First published in The Melbourne Review May 2013
AS the launch of the new Brunetti in Carlton approached, owner Yuri Angelé averaged a whopping 12 cups of coffee a day.
Such was his anticipation to meet the April 3 deadline of this most ambitious incarnation of the family business. He need not have worried. Locals have embraced the new Brunetti in Lygon Court and the expanded range of dining options it now offers. In partnership with his brother Fabio and designed by their architect brother Joe, this is the largest of their four Melbourne cafés and is located at the site of the first Brunetti which opened in 1974.
The extensive design and planning of the vast kitchen and front of house area represents a culmination of what they have learnt over many years in the business. Three years of planning and trips to Italy, France and Germany to seek out the best examples of cafés of a similar scale were to ensure an authenticity of product, service and design. Angelé explains that this authenticity, and of course the coffee and cakes, are central to the success of Brunetti.
“It is important for customers to see the complex process of making products on site,” he says.
A chef will make fresh pasta in full view of patrons when the restaurant and retail area eventually extend into the remaining 800m2 above Drummond Street. Currently, the restaurant has a view to the preparation area of Executive Chef Giuseppe Santoro.

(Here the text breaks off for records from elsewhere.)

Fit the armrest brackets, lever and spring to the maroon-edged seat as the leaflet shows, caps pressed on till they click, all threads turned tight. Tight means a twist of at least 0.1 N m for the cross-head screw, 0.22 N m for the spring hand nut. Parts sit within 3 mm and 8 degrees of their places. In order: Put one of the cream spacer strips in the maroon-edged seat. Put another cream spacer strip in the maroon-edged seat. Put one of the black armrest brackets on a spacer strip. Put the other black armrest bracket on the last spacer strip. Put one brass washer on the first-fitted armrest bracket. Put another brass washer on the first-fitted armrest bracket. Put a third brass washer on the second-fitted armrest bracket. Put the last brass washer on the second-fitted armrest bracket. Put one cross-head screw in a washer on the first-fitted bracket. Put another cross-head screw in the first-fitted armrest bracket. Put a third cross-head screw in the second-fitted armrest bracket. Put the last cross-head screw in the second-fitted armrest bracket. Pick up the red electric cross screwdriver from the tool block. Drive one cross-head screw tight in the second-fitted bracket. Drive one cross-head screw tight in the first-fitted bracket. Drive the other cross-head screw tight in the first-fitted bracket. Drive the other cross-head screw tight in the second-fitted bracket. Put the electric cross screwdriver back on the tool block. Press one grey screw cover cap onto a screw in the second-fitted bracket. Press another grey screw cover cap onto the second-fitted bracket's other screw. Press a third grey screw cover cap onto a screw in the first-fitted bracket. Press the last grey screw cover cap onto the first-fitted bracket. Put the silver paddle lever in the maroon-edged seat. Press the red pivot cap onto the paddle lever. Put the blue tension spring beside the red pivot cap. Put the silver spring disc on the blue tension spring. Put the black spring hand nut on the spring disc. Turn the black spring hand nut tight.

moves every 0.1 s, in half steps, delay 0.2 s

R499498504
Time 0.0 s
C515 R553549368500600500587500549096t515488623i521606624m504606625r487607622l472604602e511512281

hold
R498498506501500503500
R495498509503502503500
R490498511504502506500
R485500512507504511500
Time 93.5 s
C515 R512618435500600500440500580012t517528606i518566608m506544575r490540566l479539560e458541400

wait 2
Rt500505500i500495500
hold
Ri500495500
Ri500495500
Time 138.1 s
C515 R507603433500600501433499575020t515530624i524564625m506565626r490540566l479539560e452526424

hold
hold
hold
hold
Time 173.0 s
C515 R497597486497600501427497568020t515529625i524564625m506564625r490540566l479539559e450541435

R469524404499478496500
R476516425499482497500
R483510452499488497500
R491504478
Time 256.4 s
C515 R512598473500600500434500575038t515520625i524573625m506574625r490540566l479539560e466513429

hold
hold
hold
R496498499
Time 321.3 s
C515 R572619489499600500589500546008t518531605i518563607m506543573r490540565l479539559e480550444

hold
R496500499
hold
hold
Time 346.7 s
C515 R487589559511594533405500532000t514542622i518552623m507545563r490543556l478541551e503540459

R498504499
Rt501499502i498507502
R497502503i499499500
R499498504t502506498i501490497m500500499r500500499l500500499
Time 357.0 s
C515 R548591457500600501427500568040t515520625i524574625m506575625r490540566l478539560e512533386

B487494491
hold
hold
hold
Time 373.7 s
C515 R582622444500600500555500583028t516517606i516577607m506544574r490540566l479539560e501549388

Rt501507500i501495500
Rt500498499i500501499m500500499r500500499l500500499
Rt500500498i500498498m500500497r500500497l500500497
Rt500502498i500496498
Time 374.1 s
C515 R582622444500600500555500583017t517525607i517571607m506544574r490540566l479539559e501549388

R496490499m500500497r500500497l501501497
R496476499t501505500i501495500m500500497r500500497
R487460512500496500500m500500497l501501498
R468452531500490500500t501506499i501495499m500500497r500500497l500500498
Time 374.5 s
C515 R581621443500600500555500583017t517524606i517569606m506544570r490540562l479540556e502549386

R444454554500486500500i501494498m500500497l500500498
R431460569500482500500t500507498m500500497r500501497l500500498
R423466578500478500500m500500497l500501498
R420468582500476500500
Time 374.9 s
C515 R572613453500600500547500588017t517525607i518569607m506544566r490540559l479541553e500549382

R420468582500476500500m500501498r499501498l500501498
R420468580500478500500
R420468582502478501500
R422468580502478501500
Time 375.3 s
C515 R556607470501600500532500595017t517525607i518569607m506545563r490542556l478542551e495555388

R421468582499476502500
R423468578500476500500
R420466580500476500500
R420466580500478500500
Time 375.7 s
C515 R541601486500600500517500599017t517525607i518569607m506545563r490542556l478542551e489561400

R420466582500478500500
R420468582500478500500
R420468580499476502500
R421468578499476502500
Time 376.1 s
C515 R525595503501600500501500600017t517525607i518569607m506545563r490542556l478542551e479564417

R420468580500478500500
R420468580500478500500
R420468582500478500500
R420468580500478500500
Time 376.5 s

Patrons can enter Brunetti via the spacious entry from Lygon Court or from the forecourt on Lygon Street. Traditional Brunetti celebration cakes are on display in custom made refrigerators which line the shopfront and both sides of the forecourt entry. One side of the café is dining and retail with the other side dedicated to the display of small cakes, biscuits, pastries, savouries, panini and pizza. With such a long tenancy to consider, the plan is composed of three large circular spaces and two smaller dining areas. A high-tech pizza oven with rotating interior is the focal point of the Pizzeria. Adjacent to this is the colourful gelati bar dispensing homemade gelati and already a hit with the locals.
Curved walls and clever merchandising throughout Brunetti and at custom designed display units give the restaurant a sense of intimacy from the more active café. Each seating area has a different appeal to the next. Layers of detail include custom designed dining tables and chairs and feature ceilings which indicate a thoroughly considered three dimensional response to the interior. Elements such as custom designed clusters of pendant lights, amusing chef hat wall lights and heat lamp shades help to define each zone.
“The heart of the business is the coffee bar where the baristas are on show,” Angelé explains. “The central station is elevated and it’s designed to be seen from almost anywhere in the café.”
While a streamlined ordering system and other operational improvements have improved waiting times for coffee, the oversized copper light shade above the baristas is inspired by a low-tech traditional approach to making coffee. The base of a bialetti stovetop espresso coffee percolator is the inspiration for this recurring motif which also forms the base of the round communal table.
Certain details remain consistent across all the Brunetti cafés. Custom made terrazzo floor tiles, floral patterned Bisazza mosaic tiles, dark stained timber veneer, large black and white photographs of 1940’s Rome and white Carrara marble are signature finishes of the Brunetti brand. Angelé is especially pleased with the feature mosaic marble floor patterns designed in Italy and arranged and installed by TTI Stone.